The exo-Jupiter 38 Virginis (HD 111998) is noteworthy for spending the entirety of its orbit in the habitable zone, which most of these worlds do not. Now things get intriguing. There are reasons for including planets whose orbital eccentricity allows only partial passage through the HZ, drawing on previous research (citation below) on atmospheric conditions for Earth-class planets in extremely elliptical orbits. That 2002 study found that despite large variations in surface temperature, long-term climate depended on the average stellar flux over the entire orbit, meaning that planets not in but near the HZ may still be potentially habitable, at least for extremophiles.
And we can possibly extend our definition of habitable zone. From the paper:
As part of our study, we also consider cushions for both HZ limits. This approach is informed by previous studies given by Abe et al. (2011) and Wordsworth et al. (2013). The former work deals with climate simulations for “land planets” (i.e., desert worlds with limited surface water), which based on those models have a significantly extended inner HZ limit than planets with abundant surface water (akin to Earth). Moreover, Wordsworth et al. (2013) continued to explore the outer limit of HZs by considering the impact of CO2, including CO2 clouds. They found that in their models the outer HZ is notably extended, commensurate to the Martian orbit in the solar system.
Image: This is Figure 10 from the paper. Caption: Depiction of all 18 systems that spend at least part of their time within their respective HZs. Empty markers in panel (c) represent actual planetary mass values as opposed to minimum mass values, which are represented by filled in markers. Credit: Patel et al.

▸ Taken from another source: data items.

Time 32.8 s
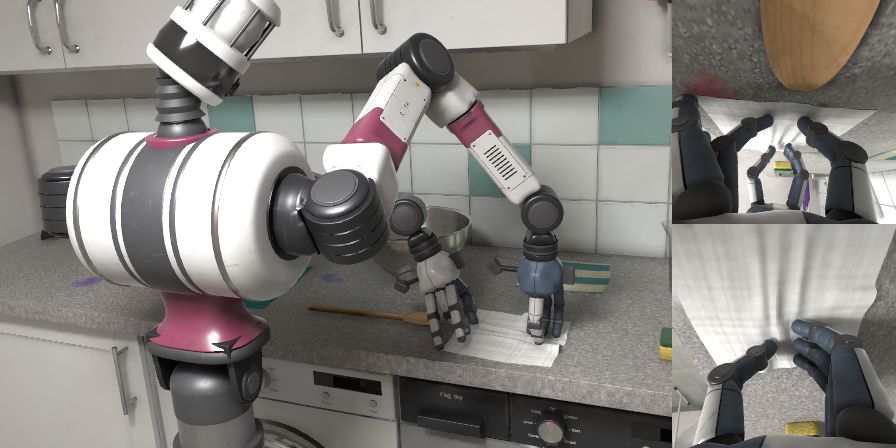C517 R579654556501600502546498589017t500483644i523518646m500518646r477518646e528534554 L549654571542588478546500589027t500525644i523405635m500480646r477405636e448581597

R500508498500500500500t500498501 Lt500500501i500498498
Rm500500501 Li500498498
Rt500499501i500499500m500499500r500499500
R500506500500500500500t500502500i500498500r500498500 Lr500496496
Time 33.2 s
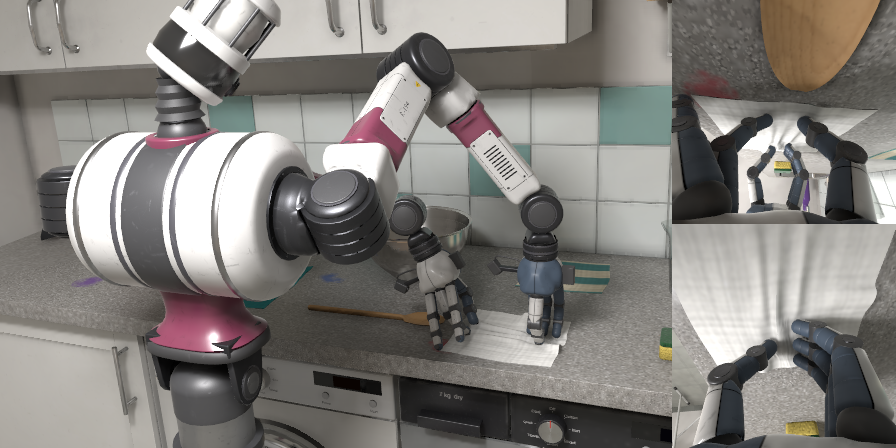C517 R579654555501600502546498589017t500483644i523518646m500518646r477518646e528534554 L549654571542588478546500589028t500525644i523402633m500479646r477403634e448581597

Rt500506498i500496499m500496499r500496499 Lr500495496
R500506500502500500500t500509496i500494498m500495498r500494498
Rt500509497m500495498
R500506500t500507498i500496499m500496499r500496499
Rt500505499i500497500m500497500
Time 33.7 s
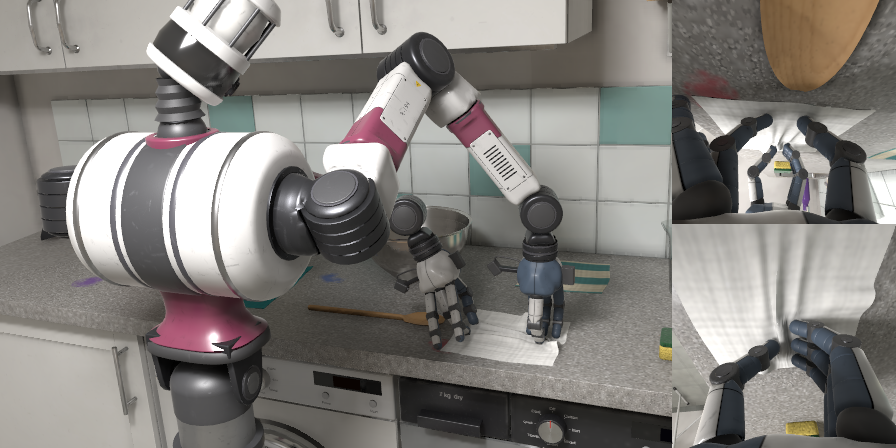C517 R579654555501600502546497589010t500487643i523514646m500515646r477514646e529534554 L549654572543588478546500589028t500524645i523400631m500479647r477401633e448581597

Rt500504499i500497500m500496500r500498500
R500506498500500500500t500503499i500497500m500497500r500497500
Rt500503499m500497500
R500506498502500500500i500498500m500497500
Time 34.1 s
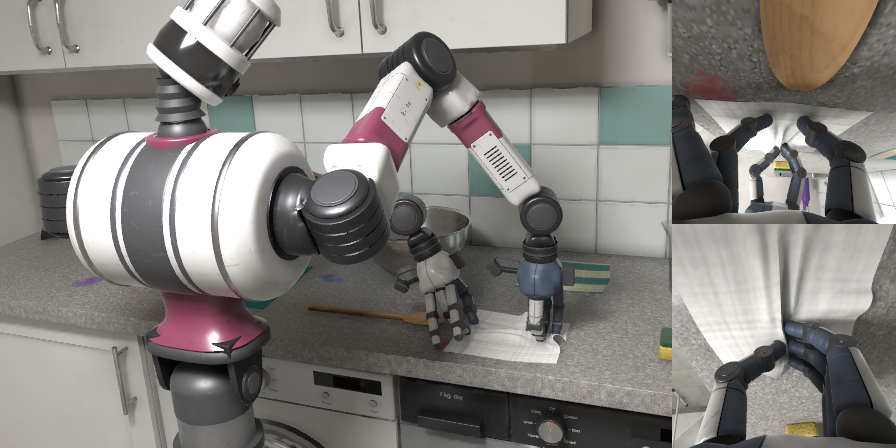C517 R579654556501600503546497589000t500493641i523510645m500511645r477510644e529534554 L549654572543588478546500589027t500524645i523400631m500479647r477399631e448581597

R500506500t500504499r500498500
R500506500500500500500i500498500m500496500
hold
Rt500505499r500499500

Consider that the lowest-mass planet currently in a habitable zone in all these systems has an estimated mass 143 times Earth and you’ll agree with the need to probe further into potentially habitable exomoons, about which we know next to nothing. Overall, with projects like the Habitable Worlds Observatory on the table, we should consider F-class stars as targets for deeper study. As lead author Patel says, “In future studies, our work may serve to investigate the existence of Earth-mass planets and also habitable exomoons hosted by exo-Jupiters in F-type systems.”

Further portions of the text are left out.